The duty of the Occupying Power to ensure that the population of occupied territory is properly supplied and the limits to its powers of requisition are set out in Article 55 of the Fourth Geneva Convention. If in spite of this the population of an occupied territory is still inadequately supplied, the Occupying Power is obliged by Article 59 of the Fourth Geneva Conventions to agree to relief schemes, in which supervision of distribution of supplies is compulsory.

4. Regulations governing assistance to the civilian population on national territory

The obligations imposed by Articles 23 and 55 ff. of the Fourth Geneva Convention apply only to the relations existing, by reason of war, between one State and another, as in Article 23, or between a State and a population other than its own, as in the provisions regulating relief operations on occupied territory.

The obligations of a State concerning assistance to its own nationals were elaborated at the Diplomatic Conference of 1974-1977, which adopted the two Protocols additional to the Geneva Conventions. Their appearance in the form of written rules coincided with a new approach to the humanitarian problems raised by armed conflicts.

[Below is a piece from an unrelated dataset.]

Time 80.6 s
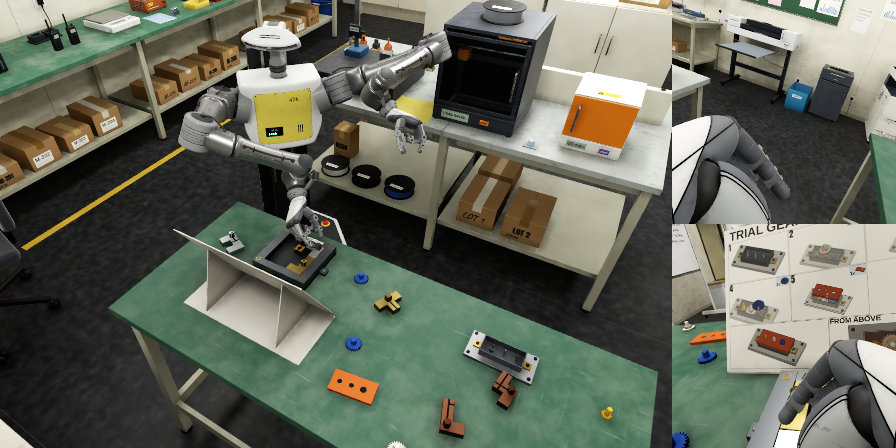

The Diplomatic Conference of 1949 confined itself to alleviating the plight of a civilian population " in enemy hands " and therefore liable to suffer from arbitrary action by a foreign belligerent State. With few exceptions,[18 ]  the Fourth Geneva Convention does not deal with prot ection of the population from hostilities, that is, from military operations, although in the Second World War the civilian population probably suffered about as much from indiscriminate bombing as from abuses of power by the occupying forces. As stated above, during the 1914-1918 war the ICRC realized the danger to victims of armed conflict represented by more powerful weapons and military aircraft. In all probability the situation immediately after the Second World War hardly lent itself to consideration of such matters, for the conduct of military operations in that war could reflect unfavourably on the Allies as well as on Nazi Germany.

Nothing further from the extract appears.